When diencephalic hypothyroidism revealed unequal severity of individual signs of the disease. The introduction of thyroid-stimulating hormone in such cases leads to an increase in the accumulation of radioactive iodine in the thyroid gland, unlike primary hypothyroidism, in which it does not change the nature of the accumulation.
There are cases of Addison's disease of diencephalic-pituitary origin, for which, unlike the primary lesion of the adrenal glands, less pronounced melasma is characteristic. hypotension and emaciation, easier (without adrenal crises) course, good effect as a result of the use of adrenocorticotropic hormone of the pituitary gland.
Quite often, diencephalic syndromes disrupt sexual function. In men, impotence develops, in women - amenorrhea. Reduced sexual desire.
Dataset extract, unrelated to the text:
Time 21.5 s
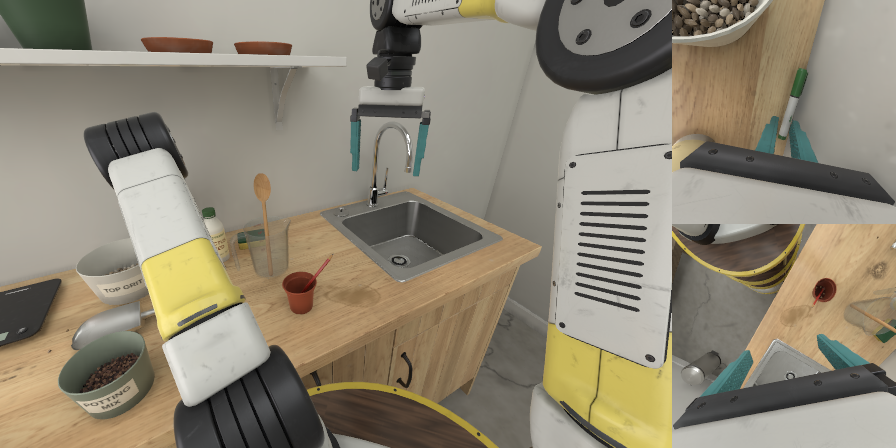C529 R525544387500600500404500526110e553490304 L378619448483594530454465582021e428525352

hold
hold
Treatment . Recommended anti-inflammatory therapy (penicillin 6-8 million units per course, biomitsin, tetracycline); resolving therapy (biochoinol, 2–3 g every two to three days, for a course — 30.0–40.0); the introduction into the vein of a 40% glucose solution and into the muscles of a 20% aqueous solution of sulphate magnesia; radiotherapy for 50–70 p at intervals of 1-2 days (for a course of 200 r) in combination with dehydrating agents (5% ammonium chloride solution, novurit), use of sedatives and tranquilizers; nasal ion galvanization; symptomatic hormone therapy; diet therapy.
The disability in patients with endocrine forms of diencephalic pathology is often preserved.